How Orangutans Make (Comfy) Beds
An orangutan peeks out of her nest in the Sumatran forest. (All photos by Adam van Casteren)
You climb high up into the trees, where the view is just stunning, and select the perfect spot for a hammock.
Then, expertly, you pull branches across each other, half-breaking them so they stay attached to the trunk but can be woven together as bed springs. Then you tear off smaller, leafy branches and weave them together for your mattress, and then line the hammock with comfy leaves.
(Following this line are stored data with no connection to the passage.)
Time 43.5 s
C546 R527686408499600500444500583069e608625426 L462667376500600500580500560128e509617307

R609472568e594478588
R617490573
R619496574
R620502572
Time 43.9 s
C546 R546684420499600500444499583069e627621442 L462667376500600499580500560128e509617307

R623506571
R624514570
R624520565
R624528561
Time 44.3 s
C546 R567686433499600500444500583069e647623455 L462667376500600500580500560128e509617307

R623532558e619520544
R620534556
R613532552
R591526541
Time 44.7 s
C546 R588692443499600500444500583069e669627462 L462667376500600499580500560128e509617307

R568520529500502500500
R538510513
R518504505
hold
All in all, it’s taken you about 10 minutes, and then you just climb in for a good night’s sleep. (Orangutans sleep for about 14 hours.)And that’s your nightly routine if you’re an orangutan in the forests of Indonesia. Your beds are perfectly engineered. And they don’t even need laundering. After all, since you’ll likely have found a new place to hang out tomorrow night, you can just make a new bed wherever you are.
A team of researchers worked in the forest for a year, following some of the orangutans and studying nests that had been abandoned. They discovered that these great apes construct large, oval nests in the canopy, up to 5 feet long and 3 feet wide, and capable of supporting large males, who can weigh up to 250 pounds, or a mother and child.
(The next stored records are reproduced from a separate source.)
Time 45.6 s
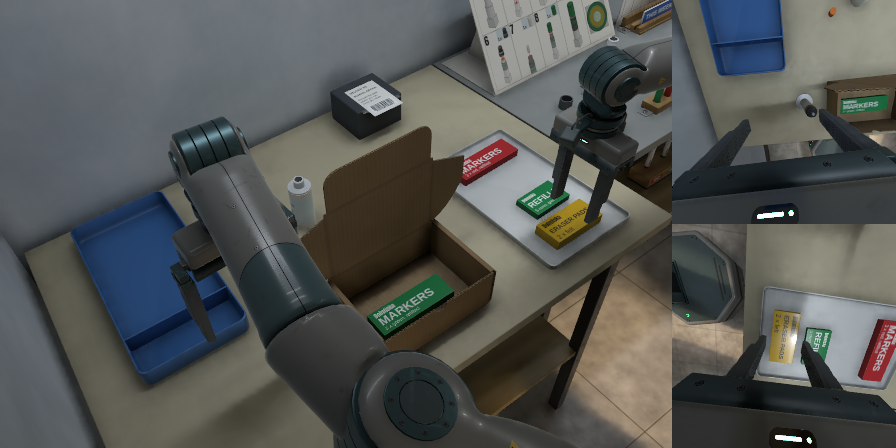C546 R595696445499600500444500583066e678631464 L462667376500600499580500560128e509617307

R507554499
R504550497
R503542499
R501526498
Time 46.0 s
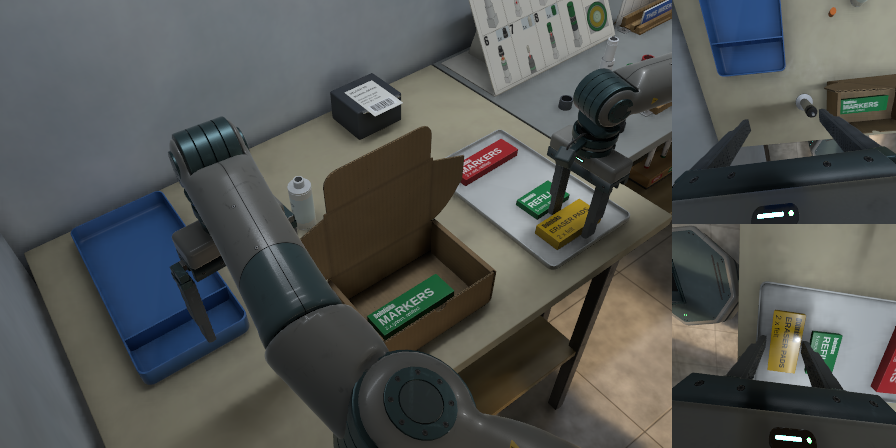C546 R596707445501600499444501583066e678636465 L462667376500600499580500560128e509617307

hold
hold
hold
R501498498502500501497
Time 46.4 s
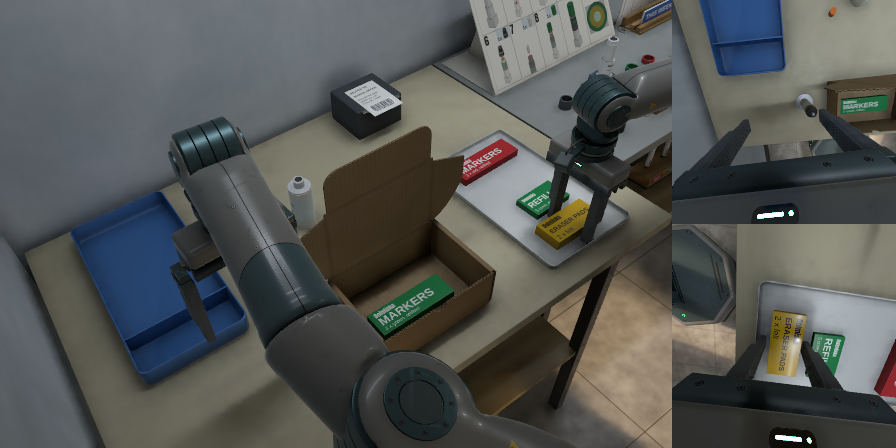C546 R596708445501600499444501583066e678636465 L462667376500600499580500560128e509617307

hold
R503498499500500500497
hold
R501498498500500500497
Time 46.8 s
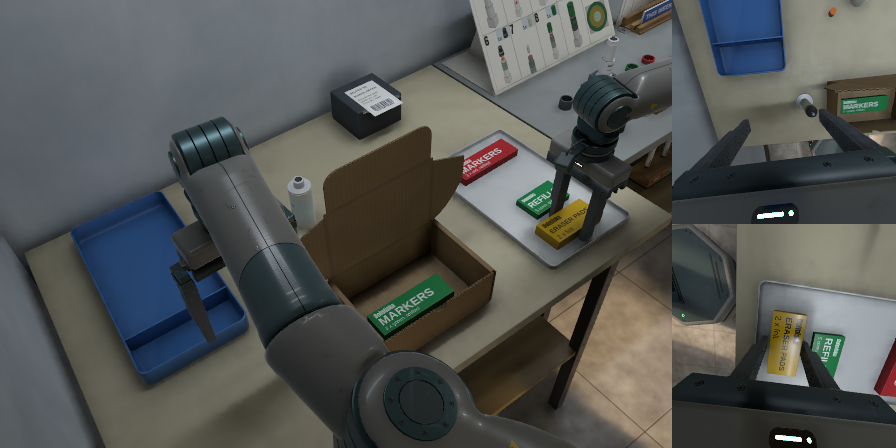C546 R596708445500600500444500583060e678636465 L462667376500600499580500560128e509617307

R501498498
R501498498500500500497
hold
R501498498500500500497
A typical orangutan nest being measured by the researchers
The orangs choose strong, rigid branches for the structural parts, and weaker, more pliable branches for the lining. The branches chosen for the framework are cleverly snapped halfway across so they remain firmly attached to the tree. Sometimes they also create a roof made of big leaves to protect them from the rain.
Sometimes, while they’re out on a day hike through the forest and they’ve just had lunch, they’ll build a quick day bed for an afternoon nap.
The scientists involved in the study were especially interested in the fact that the talent for building nests is more than just instinctive. Young orangs learn from their parents, and they go on to develop more inventive nests. Biologist Dr. Roland Ennos, of Manchester University, said orangutans possess clear engineering expertise. He said the same applies to birds, too:
“Through field observations, recent research into the woven nests of African weaver birds has demonstrated that, although there may be evidence for a genetic element of nest building, there is also evidence for improved constructions and construction behavior through nest-building experience.
“This suggests that nest building in birds and primates both require a degree of cognitive ability, but certainly no less than that needed for tool construction and use.
“The importance of nest building should not therefore be overlooked when investigating the evolution of intelligence; its cognitive and technical requirements may be comparable to that of tool use, and continued research into nest building highlights the technical abilities of great apes and other animal architects.”
Ph.D. student Adam van Casteren, who led the research, spent a year in northern Sumatra following and studying orangutans. He and his colleague, Julia Myatt from London’s Royal Veterinary College, filmed the orangutans as they built their daily nests, and brought some of the abandoned beds down to the ground for study. The nests can be hard to spot high up in the canopy, but the two researchers found 14 of them.
“We’d take each nest apart and take pieces back to our camp to test,” he told the BBC.
An orangutan in the forest of Borneo
Prof. Richard Byrne, of the University of St Andrews, who studies animal behavior, said that nest-building has tended to be neglected by researchers, because it hasn’t been recognized as advanced tool use.
“But it may be the cognitive skills of nest building that really underpin the abilities that in humans – and to a much more limited extent, in chimpanzees – allow sophisticated tool manufacture,” he said.
Altogether, orangutans have an impressive amount of technical knowledge about their construction materials. And while other great apes – chimpanzees, gorillas and humans – create beds, orangutans appear to be the most skilled in creating sturdy and elaborate bedding.
Van Casteren says there are questions yet to be answered, like how and why do orangutans choose the trees they prefer for their nests? They tend to avoid the most common species.
But there’s not much time to answer these questions. The forests that are home to the orangutans are being demolished to make way for palm oil plantations, and the orangs are rapidly going extinct.
As for researching the benefits of sleeping 90 feet up in the canopy, van Casteren admitted he hadn’t tried it himself. “I was worried about falling out mid-dream,” he said.
The study is reported in the journal PNAS, under the title Nest-building orangutans demonstrate engineering know-how to produce safe, comfortable beds.